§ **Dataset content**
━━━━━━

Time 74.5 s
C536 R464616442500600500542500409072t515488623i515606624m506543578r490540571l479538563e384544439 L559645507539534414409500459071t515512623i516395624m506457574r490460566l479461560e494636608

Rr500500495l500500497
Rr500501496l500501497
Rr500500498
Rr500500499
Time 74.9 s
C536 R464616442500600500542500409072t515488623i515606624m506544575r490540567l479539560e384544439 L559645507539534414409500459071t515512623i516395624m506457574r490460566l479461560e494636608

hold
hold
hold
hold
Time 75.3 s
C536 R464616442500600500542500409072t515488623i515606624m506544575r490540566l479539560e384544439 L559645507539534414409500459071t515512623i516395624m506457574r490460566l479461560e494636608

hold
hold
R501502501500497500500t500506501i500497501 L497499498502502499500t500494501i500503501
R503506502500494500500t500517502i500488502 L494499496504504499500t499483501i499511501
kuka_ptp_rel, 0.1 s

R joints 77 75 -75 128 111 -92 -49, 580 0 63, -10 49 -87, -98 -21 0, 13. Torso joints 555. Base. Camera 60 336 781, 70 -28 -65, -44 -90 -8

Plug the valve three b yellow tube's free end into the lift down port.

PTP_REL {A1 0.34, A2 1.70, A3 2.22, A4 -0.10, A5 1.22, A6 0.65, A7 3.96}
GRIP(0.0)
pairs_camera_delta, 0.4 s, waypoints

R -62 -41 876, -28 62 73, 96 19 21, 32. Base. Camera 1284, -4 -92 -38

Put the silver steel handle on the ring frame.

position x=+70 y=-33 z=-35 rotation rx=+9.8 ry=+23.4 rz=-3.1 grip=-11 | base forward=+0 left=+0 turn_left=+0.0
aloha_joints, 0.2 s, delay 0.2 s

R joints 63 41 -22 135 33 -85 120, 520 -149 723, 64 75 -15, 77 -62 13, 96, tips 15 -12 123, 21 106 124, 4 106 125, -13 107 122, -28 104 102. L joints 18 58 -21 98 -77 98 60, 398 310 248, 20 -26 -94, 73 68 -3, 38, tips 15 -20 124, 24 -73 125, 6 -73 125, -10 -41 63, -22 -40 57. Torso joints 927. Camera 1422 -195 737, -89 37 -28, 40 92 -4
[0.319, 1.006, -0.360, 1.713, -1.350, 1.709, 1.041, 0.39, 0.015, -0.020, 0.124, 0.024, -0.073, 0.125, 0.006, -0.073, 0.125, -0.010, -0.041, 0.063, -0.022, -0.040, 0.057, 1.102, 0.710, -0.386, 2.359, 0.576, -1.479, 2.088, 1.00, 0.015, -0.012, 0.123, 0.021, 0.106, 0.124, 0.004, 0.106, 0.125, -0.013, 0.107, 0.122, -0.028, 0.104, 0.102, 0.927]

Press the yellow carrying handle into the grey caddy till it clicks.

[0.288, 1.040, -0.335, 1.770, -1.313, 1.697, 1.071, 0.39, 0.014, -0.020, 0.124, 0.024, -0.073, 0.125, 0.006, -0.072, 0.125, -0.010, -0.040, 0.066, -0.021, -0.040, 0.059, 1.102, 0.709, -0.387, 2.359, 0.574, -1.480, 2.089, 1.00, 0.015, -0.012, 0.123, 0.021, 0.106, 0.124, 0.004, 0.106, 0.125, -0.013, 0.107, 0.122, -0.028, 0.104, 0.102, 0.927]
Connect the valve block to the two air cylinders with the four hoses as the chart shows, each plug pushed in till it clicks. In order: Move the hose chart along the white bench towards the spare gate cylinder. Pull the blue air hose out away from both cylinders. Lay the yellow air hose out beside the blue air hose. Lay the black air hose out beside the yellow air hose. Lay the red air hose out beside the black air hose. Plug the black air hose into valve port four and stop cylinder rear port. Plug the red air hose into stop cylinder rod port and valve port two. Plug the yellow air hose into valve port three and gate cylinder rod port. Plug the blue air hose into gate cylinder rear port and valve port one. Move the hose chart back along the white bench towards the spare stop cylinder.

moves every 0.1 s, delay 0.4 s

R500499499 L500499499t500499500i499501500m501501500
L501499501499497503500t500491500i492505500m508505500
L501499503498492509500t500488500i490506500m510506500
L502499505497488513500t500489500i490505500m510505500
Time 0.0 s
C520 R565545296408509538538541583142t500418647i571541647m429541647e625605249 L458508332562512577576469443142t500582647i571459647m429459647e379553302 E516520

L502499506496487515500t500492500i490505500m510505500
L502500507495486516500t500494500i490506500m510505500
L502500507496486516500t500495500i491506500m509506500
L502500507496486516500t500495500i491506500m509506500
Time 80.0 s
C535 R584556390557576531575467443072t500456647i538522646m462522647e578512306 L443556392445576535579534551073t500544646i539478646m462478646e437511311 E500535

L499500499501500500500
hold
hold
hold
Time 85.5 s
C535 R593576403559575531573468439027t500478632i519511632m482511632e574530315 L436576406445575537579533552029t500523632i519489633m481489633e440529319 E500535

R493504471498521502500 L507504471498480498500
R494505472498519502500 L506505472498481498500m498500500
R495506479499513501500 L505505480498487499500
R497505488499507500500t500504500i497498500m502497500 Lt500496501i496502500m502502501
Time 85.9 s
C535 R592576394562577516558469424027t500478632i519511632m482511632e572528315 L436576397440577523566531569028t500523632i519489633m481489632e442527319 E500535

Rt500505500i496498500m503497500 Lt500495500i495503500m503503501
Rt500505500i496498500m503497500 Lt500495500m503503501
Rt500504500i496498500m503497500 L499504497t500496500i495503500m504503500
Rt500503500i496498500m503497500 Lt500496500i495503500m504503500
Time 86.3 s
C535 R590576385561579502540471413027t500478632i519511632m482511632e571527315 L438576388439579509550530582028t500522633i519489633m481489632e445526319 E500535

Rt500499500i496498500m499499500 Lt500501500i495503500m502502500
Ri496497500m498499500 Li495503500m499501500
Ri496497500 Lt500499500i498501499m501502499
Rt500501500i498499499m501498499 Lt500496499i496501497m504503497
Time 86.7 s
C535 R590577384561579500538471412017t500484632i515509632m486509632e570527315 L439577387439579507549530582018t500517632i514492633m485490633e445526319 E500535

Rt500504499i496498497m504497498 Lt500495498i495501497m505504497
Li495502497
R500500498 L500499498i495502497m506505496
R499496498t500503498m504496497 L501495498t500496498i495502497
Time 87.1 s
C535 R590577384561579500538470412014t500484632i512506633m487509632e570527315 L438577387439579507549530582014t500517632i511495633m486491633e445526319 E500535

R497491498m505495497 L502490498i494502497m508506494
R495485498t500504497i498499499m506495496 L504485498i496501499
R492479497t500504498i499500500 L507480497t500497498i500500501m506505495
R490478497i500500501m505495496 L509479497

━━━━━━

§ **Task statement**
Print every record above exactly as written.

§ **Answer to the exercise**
Time 74.5 s
C536 R464616442500600500542500409072t515488623i515606624m506543578r490540571l479538563e384544439 L559645507539534414409500459071t515512623i516395624m506457574r490460566l479461560e494636608

Rr500500495l500500497
Rr500501496l500501497
Rr500500498
Rr500500499
Time 74.9 s
C536 R464616442500600500542500409072t515488623i515606624m506544575r490540567l479539560e384544439 L559645507539534414409500459071t515512623i516395624m506457574r490460566l479461560e494636608

hold
hold
hold
hold
Time 75.3 s
C536 R464616442500600500542500409072t515488623i515606624m506544575r490540566l479539560e384544439 L559645507539534414409500459071t515512623i516395624m506457574r490460566l479461560e494636608

hold
hold
R501502501500497500500t500506501i500497501 L497499498502502499500t500494501i500503501
R503506502500494500500t500517502i500488502 L494499496504504499500t499483501i499511501
kuka_ptp_rel, 0.1 s

R joints 77 75 -75 128 111 -92 -49, 580 0 63, -10 49 -87, -98 -21 0, 13. Torso joints 555. Base. Camera 60 336 781, 70 -28 -65, -44 -90 -8

Plug the valve three b yellow tube's free end into the lift down port.

PTP_REL {A1 0.34, A2 1.70, A3 2.22, A4 -0.10, A5 1.22, A6 0.65, A7 3.96}
GRIP(0.0)
pairs_camera_delta, 0.4 s, waypoints

R -62 -41 876, -28 62 73, 96 19 21, 32. Base. Camera 1284, -4 -92 -38

Put the silver steel handle on the ring frame.

position x=+70 y=-33 z=-35 rotation rx=+9.8 ry=+23.4 rz=-3.1 grip=-11 | base forward=+0 left=+0 turn_left=+0.0
aloha_joints, 0.2 s, delay 0.2 s

R joints 63 41 -22 135 33 -85 120, 520 -149 723, 64 75 -15, 77 -62 13, 96, tips 15 -12 123, 21 106 124, 4 106 125, -13 107 122, -28 104 102. L joints 18 58 -21 98 -77 98 60, 398 310 248, 20 -26 -94, 73 68 -3, 38, tips 15 -20 124, 24 -73 125, 6 -73 125, -10 -41 63, -22 -40 57. Torso joints 927. Camera 1422 -195 737, -89 37 -28, 40 92 -4
[0.319, 1.006, -0.360, 1.713, -1.350, 1.709, 1.041, 0.39, 0.015, -0.020, 0.124, 0.024, -0.073, 0.125, 0.006, -0.073, 0.125, -0.010, -0.041, 0.063, -0.022, -0.040, 0.057, 1.102, 0.710, -0.386, 2.359, 0.576, -1.479, 2.088, 1.00, 0.015, -0.012, 0.123, 0.021, 0.106, 0.124, 0.004, 0.106, 0.125, -0.013, 0.107, 0.122, -0.028, 0.104, 0.102, 0.927]

Press the yellow carrying handle into the grey caddy till it clicks.

[0.288, 1.040, -0.335, 1.770, -1.313, 1.697, 1.071, 0.39, 0.014, -0.020, 0.124, 0.024, -0.073, 0.125, 0.006, -0.072, 0.125, -0.010, -0.040, 0.066, -0.021, -0.040, 0.059, 1.102, 0.709, -0.387, 2.359, 0.574, -1.480, 2.089, 1.00, 0.015, -0.012, 0.123, 0.021, 0.106, 0.124, 0.004, 0.106, 0.125, -0.013, 0.107, 0.122, -0.028, 0.104, 0.102, 0.927]
Connect the valve block to the two air cylinders with the four hoses as the chart shows, each plug pushed in till it clicks. In order: Move the hose chart along the white bench towards the spare gate cylinder. Pull the blue air hose out away from both cylinders. Lay the yellow air hose out beside the blue air hose. Lay the black air hose out beside the yellow air hose. Lay the red air hose out beside the black air hose. Plug the black air hose into valve port four and stop cylinder rear port. Plug the red air hose into stop cylinder rod port and valve port two. Plug the yellow air hose into valve port three and gate cylinder rod port. Plug the blue air hose into gate cylinder rear port and valve port one. Move the hose chart back along the white bench towards the spare stop cylinder.

moves every 0.1 s, delay 0.4 s

R500499499 L500499499t500499500i499501500m501501500
L501499501499497503500t500491500i492505500m508505500
L501499503498492509500t500488500i490506500m510506500
L502499505497488513500t500489500i490505500m510505500
Time 0.0 s
C520 R565545296408509538538541583142t500418647i571541647m429541647e625605249 L458508332562512577576469443142t500582647i571459647m429459647e379553302 E516520

L502499506496487515500t500492500i490505500m510505500
L502500507495486516500t500494500i490506500m510505500
L502500507496486516500t500495500i491506500m509506500
L502500507496486516500t500495500i491506500m509506500
Time 80.0 s
C535 R584556390557576531575467443072t500456647i538522646m462522647e578512306 L443556392445576535579534551073t500544646i539478646m462478646e437511311 E500535

L499500499501500500500
hold
hold
hold
Time 85.5 s
C535 R593576403559575531573468439027t500478632i519511632m482511632e574530315 L436576406445575537579533552029t500523632i519489633m481489633e440529319 E500535

R493504471498521502500 L507504471498480498500
R494505472498519502500 L506505472498481498500m498500500
R495506479499513501500 L505505480498487499500
R497505488499507500500t500504500i497498500m502497500 Lt500496501i496502500m502502501
Time 85.9 s
C535 R592576394562577516558469424027t500478632i519511632m482511632e572528315 L436576397440577523566531569028t500523632i519489633m481489632e442527319 E500535

Rt500505500i496498500m503497500 Lt500495500i495503500m503503501
Rt500505500i496498500m503497500 Lt500495500m503503501
Rt500504500i496498500m503497500 L499504497t500496500i495503500m504503500
Rt500503500i496498500m503497500 Lt500496500i495503500m504503500
Time 86.3 s
C535 R590576385561579502540471413027t500478632i519511632m482511632e571527315 L438576388439579509550530582028t500522633i519489633m481489632e445526319 E500535

Rt500499500i496498500m499499500 Lt500501500i495503500m502502500
Ri496497500m498499500 Li495503500m499501500
Ri496497500 Lt500499500i498501499m501502499
Rt500501500i498499499m501498499 Lt500496499i496501497m504503497
Time 86.7 s
C535 R590577384561579500538471412017t500484632i515509632m486509632e570527315 L439577387439579507549530582018t500517632i514492633m485490633e445526319 E500535

Rt500504499i496498497m504497498 Lt500495498i495501497m505504497
Li495502497
R500500498 L500499498i495502497m506505496
R499496498t500503498m504496497 L501495498t500496498i495502497
Time 87.1 s
C535 R590577384561579500538470412014t500484632i512506633m487509632e570527315 L438577387439579507549530582014t500517632i511495633m486491633e445526319 E500535

R497491498m505495497 L502490498i494502497m508506494
R495485498t500504497i498499499m506495496 L504485498i496501499
R492479497t500504498i499500500 L507480497t500497498i500500501m506505495
R490478497i500500501m505495496 L509479497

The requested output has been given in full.